Functional Order: Fi-Se-Ni-Te

Milo’s strong sense of ethical judgments, based on what is right and wrong, drives every decision he makes, from his desire to protect and save Cassia to his refusal to ride off and leave her to face the consequences of him stealing the horse out of the barn. She urges him to save himself, and he thinks instantly “What will become of you?” He persists in making emotional decisions, throughout the events that follow – choosing time and again to try and save her, at great personal cost to himself, when he might have escaped a dozen times. He forms a quick attachment to her on an emotional level that sustains him. Milo has a pragmatic lower Te. When faced with certain death in the arena, he chooses someone to persuade to help him mount a resistance, by motivating all the chained up gladiators to fight together. (All so that he can throw a spear at the man he most hates.) He also decides to end a horse’s suffering by putting it out of its misery, and does so in a compassionate way. Milo’s primary drive is revenge for the deaths of his families and he is not particularly concerned with “how” he will make this happen. He just knows that somehow… he will. He is extremely aware of the possibilities in his external environment, and uses them to his advantage in all his fights. He steals horses, snaps chains, slices through gladiators, and very nearly kills the senator with a spear. He is quick to leap into action, for immediate results. He remembers his past intently, but prefers to focus on the facts of it. He can be impulsive, which leads him into punishment on several occasions (riding away with Cassia for fun, snapping the Roman eagle and threatening the senator with it). His Ni shows up in gut instinct. Milo uses it to read people, he uses it to grasp how to calm down horses, and to get a feeling that things are not what they seem. He warns Atticus that Rome will never allow him to leave victorious – and he is right. He senses the intentions of the senator before he reveals them. He also feels a mystical kinship toward horses, as if he can understand them, and forms that same bond with Cassia.

Enneagram: 9w8 sp/so

Milo has “gone to sleep” to himself, in the sense that he merely exists as a motivation for revenge… he manages to numb himself to the horrible things he must do in the arena (killing people) in order to stay alive long enough to avenge his loved ones.
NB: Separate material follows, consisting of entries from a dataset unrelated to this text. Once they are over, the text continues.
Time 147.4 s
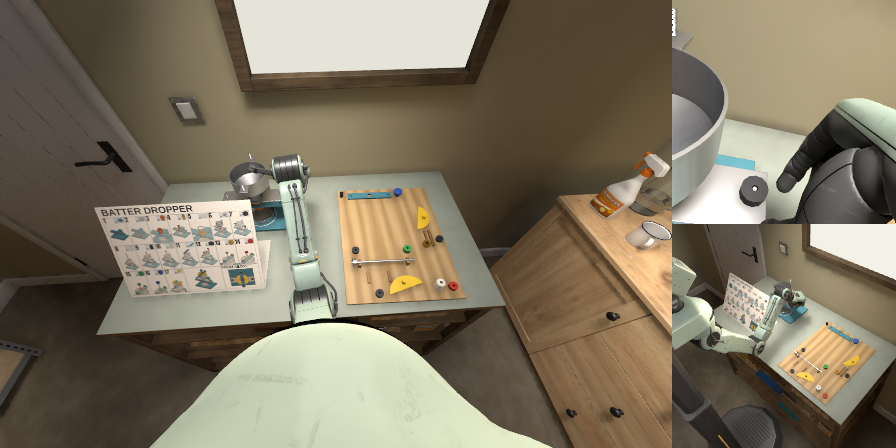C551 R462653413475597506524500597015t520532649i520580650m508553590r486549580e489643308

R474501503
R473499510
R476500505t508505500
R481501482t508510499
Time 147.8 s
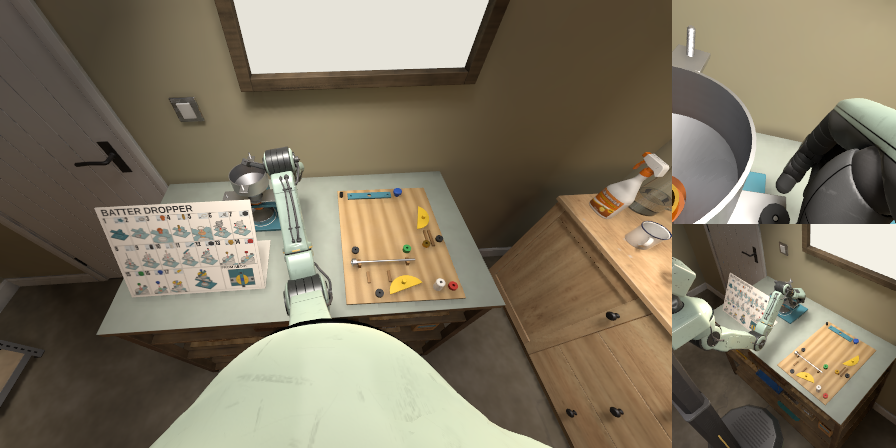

But given the chance to be true to himself, we see him for the compassionate man he is – one willing to put a horse out of its misery rather than let it suffer, to take a whipping for a woman he barely knows, because he lied to protect her, and who would risk anything to help and protect and save her when all hell breaks loose in Pompeii. Milo puts her first in his thoughts (he cannot run away, they would punish her for letting him go). At first, he doesn’t align himself with anyone, as a method of self-protection, but then makes friends. His 8 wing comes out in aggression – he can be ruthless in the arena, he has a violent temper when roused, he throws a spear at the senator though he knows it will earn him punishment, and has no problem physically beating people up.